Par Hélène Bekmezian. Publié le 20 aout 2009 sur LeMonde . fr
« C’est largement insuffisant. » Sans hésiter, Céline Verzeletti, surveillante à la maison d’arrêt de Versailles et secrétaire générale du syndicat CGT-Pénitentiaire, dénonce les mesures de prévention annoncées, mardi 18 août, par la garde des sceaux, Michèle Alliot-Marie, pour lutter contre les suicides en prison.
Elle souligne que le problème principal du système carcéral – la surpopulation – est contourné : « On ne peut pas se contenter de ces mesures sans s’attaquer au reste, qui est incontournable ». Parmi les préconisations de la ministre figure l’instauration de formations pour les personnels pénitentiaires. « Nous en voulons, des formations, nous voulons travailler mieux et plus efficacement », assure Mme Verzeletti. « Mais quand vous avez trop de détenus à charge, vous n’avez pas le temps d’observer les détenus, de discuter avec eux et de déceler leur état psychologique. Nous devons déjà accompagner les mouvements des détenus, leur apporter les repas et on arrive déjà à peine à le faire », regrette-t-elle. « On fait rentrer la charge de travail au chausse-pied », renchérit Jérôme Capdevielle, secrétaire général adjoint de FO-Pénitentiaire.
« On voudrait nous faire croire que les suicides en prison ne peuvent se régler qu’avec des pyjamas en papier, de la formation et des recrutements de détenus pour aider les détenus vulnérables », poursuit Jérôme Capdevielle. « Mais le milieu carcéral est un milieu suicidogène et si un détenu veut se suicider, quelles que soient les mesures mises en place, il le fera. De plus, on donne les chiffres des suicides mais l’on ne parle jamais de toutes les tentatives. »

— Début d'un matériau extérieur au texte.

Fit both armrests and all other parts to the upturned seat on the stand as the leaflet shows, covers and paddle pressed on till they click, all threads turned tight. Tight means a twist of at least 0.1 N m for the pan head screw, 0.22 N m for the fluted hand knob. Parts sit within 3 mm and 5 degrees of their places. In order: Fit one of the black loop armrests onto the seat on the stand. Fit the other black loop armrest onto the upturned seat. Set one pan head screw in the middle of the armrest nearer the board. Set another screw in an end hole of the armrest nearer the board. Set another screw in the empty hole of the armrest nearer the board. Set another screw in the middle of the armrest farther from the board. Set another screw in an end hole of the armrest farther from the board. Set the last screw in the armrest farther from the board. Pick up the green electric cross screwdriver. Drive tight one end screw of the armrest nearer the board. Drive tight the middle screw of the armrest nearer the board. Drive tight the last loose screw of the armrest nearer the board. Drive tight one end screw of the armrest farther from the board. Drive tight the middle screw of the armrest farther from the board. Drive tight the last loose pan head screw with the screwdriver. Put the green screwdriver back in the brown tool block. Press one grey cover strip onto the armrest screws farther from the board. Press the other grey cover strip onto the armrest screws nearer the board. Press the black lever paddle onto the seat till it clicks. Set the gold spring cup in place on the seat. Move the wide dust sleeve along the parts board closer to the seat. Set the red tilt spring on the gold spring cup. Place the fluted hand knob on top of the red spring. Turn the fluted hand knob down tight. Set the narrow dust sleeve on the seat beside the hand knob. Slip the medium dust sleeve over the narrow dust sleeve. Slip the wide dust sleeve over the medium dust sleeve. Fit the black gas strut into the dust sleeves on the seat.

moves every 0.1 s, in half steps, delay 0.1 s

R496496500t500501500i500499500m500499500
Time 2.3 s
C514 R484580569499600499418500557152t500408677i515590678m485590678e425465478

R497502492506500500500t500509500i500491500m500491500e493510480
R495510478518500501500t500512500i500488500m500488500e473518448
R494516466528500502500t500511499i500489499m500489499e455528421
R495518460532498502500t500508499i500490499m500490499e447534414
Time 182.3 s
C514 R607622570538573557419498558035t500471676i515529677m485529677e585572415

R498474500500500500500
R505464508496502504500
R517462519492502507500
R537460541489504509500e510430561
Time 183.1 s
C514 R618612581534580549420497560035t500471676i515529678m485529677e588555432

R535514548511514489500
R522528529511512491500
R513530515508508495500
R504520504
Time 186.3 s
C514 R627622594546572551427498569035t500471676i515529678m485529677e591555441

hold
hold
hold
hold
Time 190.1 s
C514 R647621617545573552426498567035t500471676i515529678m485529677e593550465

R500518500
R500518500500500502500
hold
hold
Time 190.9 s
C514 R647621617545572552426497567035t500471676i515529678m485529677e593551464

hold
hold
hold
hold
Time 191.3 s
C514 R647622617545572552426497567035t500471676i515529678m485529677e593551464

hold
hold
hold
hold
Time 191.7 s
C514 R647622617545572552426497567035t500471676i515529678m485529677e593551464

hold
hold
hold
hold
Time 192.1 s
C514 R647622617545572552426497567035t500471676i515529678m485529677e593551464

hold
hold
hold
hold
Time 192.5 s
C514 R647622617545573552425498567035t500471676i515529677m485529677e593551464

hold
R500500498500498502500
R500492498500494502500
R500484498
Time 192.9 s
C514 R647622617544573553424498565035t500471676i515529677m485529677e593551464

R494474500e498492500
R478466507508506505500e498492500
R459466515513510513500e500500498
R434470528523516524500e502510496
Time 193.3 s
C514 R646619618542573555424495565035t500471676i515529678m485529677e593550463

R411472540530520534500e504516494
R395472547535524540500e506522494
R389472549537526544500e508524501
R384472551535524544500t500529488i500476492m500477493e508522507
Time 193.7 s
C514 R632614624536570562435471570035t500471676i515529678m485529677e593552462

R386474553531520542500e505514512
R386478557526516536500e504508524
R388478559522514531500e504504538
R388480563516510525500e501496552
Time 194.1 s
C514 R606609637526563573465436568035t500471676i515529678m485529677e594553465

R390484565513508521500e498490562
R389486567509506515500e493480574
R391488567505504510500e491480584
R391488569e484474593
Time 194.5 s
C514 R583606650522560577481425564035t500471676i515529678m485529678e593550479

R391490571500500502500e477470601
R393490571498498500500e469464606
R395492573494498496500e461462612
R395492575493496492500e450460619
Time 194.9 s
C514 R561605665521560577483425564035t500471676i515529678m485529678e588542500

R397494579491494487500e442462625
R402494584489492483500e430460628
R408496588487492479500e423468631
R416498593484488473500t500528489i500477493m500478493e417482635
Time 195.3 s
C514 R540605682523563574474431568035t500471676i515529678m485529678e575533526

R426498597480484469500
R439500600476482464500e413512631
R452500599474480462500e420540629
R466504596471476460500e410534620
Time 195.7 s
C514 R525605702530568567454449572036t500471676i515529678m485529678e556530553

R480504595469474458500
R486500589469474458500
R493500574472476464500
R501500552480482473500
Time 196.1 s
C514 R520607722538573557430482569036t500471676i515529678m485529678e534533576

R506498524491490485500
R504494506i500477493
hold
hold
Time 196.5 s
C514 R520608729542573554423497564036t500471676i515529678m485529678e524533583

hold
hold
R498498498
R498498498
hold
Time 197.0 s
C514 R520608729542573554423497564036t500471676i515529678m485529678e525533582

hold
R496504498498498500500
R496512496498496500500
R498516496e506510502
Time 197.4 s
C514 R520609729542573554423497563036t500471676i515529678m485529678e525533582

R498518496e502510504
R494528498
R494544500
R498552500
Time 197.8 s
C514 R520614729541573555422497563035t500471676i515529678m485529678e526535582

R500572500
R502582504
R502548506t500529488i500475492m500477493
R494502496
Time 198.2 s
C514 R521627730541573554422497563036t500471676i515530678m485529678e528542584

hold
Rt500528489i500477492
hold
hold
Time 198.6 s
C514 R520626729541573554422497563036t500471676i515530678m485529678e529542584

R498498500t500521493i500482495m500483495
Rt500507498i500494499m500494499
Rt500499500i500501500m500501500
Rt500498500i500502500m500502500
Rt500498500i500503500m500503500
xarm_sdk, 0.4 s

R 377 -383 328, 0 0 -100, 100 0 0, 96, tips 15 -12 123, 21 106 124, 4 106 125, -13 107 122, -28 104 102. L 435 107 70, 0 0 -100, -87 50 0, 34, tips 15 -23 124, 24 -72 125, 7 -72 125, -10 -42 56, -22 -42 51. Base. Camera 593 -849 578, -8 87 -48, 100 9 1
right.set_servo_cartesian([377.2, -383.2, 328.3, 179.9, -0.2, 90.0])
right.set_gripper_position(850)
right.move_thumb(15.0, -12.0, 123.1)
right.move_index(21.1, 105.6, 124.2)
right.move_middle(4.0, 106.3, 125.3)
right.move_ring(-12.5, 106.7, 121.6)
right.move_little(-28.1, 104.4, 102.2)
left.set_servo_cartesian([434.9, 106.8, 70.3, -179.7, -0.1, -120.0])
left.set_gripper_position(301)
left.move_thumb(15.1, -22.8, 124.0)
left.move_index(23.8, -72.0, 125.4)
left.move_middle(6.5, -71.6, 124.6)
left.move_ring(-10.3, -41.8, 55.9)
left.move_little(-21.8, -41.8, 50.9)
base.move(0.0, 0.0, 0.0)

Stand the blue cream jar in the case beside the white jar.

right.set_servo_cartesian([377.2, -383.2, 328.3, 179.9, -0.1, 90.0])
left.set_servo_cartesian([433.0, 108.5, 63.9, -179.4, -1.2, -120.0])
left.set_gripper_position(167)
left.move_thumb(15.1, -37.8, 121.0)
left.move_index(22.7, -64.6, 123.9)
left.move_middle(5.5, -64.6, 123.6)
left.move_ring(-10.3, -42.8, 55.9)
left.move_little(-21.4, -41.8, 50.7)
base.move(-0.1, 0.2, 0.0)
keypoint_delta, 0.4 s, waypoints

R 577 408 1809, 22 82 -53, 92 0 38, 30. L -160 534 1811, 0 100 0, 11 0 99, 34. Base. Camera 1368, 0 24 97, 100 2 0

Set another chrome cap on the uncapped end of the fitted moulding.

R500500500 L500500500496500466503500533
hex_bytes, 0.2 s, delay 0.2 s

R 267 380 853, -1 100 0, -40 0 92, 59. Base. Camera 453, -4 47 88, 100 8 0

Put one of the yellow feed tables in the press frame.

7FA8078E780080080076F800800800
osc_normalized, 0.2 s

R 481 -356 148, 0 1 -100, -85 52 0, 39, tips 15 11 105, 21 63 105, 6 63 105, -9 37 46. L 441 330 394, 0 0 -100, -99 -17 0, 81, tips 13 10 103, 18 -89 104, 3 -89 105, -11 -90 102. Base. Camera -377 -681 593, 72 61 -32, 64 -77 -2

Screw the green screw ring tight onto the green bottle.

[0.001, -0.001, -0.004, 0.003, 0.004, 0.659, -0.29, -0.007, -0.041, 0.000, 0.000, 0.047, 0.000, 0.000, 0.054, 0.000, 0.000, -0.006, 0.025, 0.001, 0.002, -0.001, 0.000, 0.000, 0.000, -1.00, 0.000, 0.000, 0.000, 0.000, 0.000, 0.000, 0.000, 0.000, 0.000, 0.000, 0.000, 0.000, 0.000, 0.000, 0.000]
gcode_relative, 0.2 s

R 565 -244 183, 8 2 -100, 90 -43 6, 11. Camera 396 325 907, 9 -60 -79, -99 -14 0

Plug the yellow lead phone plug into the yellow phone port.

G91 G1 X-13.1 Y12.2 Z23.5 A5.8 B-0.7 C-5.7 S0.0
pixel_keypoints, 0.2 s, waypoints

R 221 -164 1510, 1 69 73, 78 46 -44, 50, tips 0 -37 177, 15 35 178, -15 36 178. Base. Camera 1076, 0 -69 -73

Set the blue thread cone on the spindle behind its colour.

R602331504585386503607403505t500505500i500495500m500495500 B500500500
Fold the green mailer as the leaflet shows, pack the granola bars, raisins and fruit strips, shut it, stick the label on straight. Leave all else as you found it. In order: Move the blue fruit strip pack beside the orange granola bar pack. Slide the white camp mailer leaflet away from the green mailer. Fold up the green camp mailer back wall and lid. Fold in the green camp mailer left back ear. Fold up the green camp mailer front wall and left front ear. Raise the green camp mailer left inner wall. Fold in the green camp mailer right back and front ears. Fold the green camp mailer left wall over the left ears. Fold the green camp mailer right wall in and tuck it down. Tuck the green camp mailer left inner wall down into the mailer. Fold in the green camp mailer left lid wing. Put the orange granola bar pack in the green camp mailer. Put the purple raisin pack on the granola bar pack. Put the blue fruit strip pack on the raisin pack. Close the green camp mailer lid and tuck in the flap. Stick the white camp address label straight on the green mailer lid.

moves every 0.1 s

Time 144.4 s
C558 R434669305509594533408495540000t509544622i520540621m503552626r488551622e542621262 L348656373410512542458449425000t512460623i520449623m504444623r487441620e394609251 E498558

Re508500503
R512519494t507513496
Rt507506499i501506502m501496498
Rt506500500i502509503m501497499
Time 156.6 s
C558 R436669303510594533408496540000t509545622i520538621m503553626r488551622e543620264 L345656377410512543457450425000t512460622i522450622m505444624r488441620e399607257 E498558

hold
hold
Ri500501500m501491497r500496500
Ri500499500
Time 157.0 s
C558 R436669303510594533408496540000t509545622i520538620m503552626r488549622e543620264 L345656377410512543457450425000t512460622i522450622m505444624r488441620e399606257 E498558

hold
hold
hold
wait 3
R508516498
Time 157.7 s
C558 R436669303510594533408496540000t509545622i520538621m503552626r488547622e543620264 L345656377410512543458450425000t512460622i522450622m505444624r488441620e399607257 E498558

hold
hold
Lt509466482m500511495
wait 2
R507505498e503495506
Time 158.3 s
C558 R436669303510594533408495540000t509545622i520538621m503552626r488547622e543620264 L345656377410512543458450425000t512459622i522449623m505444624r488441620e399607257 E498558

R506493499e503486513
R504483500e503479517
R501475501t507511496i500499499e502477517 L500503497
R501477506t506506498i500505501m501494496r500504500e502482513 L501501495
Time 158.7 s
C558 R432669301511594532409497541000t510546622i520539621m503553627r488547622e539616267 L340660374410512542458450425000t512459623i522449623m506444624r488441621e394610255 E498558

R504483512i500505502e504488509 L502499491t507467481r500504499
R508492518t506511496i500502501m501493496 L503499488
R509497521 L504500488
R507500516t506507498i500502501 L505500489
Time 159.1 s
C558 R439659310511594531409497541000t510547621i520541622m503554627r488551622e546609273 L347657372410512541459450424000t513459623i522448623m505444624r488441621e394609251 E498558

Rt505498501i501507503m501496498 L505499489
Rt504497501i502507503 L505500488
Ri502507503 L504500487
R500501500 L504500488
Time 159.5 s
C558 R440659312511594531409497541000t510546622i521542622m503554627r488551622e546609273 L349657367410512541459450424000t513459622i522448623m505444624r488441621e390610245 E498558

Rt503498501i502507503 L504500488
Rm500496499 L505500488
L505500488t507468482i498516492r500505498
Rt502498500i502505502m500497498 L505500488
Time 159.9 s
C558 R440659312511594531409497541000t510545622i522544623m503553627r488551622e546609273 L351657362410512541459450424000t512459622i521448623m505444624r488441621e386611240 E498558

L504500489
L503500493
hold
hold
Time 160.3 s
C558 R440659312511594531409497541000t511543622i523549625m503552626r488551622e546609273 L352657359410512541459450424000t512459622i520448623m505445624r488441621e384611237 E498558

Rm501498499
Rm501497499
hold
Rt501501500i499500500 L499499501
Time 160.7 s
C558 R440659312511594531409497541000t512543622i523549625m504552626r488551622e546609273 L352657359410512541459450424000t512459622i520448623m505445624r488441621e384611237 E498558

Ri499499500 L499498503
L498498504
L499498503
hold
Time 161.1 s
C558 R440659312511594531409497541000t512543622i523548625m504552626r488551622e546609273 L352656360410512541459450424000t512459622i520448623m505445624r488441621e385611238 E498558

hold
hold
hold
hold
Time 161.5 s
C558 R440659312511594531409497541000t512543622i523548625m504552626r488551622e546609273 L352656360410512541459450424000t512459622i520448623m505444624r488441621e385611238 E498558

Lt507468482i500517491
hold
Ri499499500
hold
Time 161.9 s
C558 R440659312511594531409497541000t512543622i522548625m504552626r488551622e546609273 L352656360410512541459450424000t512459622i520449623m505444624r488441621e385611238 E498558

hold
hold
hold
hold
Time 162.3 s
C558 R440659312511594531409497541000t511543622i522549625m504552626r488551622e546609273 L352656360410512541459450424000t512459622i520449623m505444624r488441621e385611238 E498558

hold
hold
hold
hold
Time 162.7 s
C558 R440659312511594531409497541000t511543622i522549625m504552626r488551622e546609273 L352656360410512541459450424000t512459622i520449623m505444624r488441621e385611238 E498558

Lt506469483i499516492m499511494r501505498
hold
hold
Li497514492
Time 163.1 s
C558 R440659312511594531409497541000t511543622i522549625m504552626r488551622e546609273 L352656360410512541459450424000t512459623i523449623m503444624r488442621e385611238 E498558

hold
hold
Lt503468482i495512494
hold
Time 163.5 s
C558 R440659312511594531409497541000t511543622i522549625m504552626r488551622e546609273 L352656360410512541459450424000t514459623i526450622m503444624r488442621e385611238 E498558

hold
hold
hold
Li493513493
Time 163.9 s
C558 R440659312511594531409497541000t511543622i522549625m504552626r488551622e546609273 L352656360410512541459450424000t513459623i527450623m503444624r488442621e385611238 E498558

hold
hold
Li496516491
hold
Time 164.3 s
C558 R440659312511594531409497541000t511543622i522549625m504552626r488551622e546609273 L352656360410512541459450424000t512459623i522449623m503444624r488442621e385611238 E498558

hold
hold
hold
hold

Une autre préconisation consiste à charger des détenus volontaires d’accompagner les prisonniers en situation de détresse psychologique. « C’est une mesure déconcertante, estime M. Capdevielle. Ils n’ont pas à se substituer aux surveillants. » Une mesure qui doit également être mise en lien avec le manque de personnel dans les prisons. En janvier 2008, un détenu du centre pénitentiaire de Liancourt (Oise) a dû, à la demande insistante des infirmières, délivrer quotidiennement des médicaments à son voisin de cellule, qui avait été placé puis maintenu en détention alors qu’il souffrait de graves troubles psychiatriques. Une pratique qui avait été dénoncée par la Commission nationale de déontologie de la sécurité.
Un directeur d’une maison d’arrêt du nord de la France, qui n’a pas souhaité être nommé, estime par ailleurs que « cela pose aussi le problème de la culpabilisation du détenu en question s’il échoue dans sa mission d’accompagnement ».
« On demande au détenu, et on nous demande, de contraindre les prisonniers à vivre au lieu d’améliorer leurs conditions de vie pour qu’ils n’aient pas envie de mourir. Ces détenus doivent être correctement encadrés par des professionnels », poursuit Céline Verzeletti. « En fait, on nous demande de nous débrouiller avec ce que l’on a déjà. »
« Nous avons surtout besoin de moins de détenus, insiste-t-elle. Nous voulons que l’incarcération ne soit pas systématique, qu’il y ait davantage de peines alternatives. » Quant aux « kit de protection » destinés aux détenus susceptibles de se suicider, « c’est un plus », reconnaît-elle, « mais cela ne suffit pas ». Moins critique, le directeur de la maison d’arrêt du nord de la France estime quant à lui que « cela ne peut pas faire de mal et que le peu qui peut être fait est toujours bon à prendre ».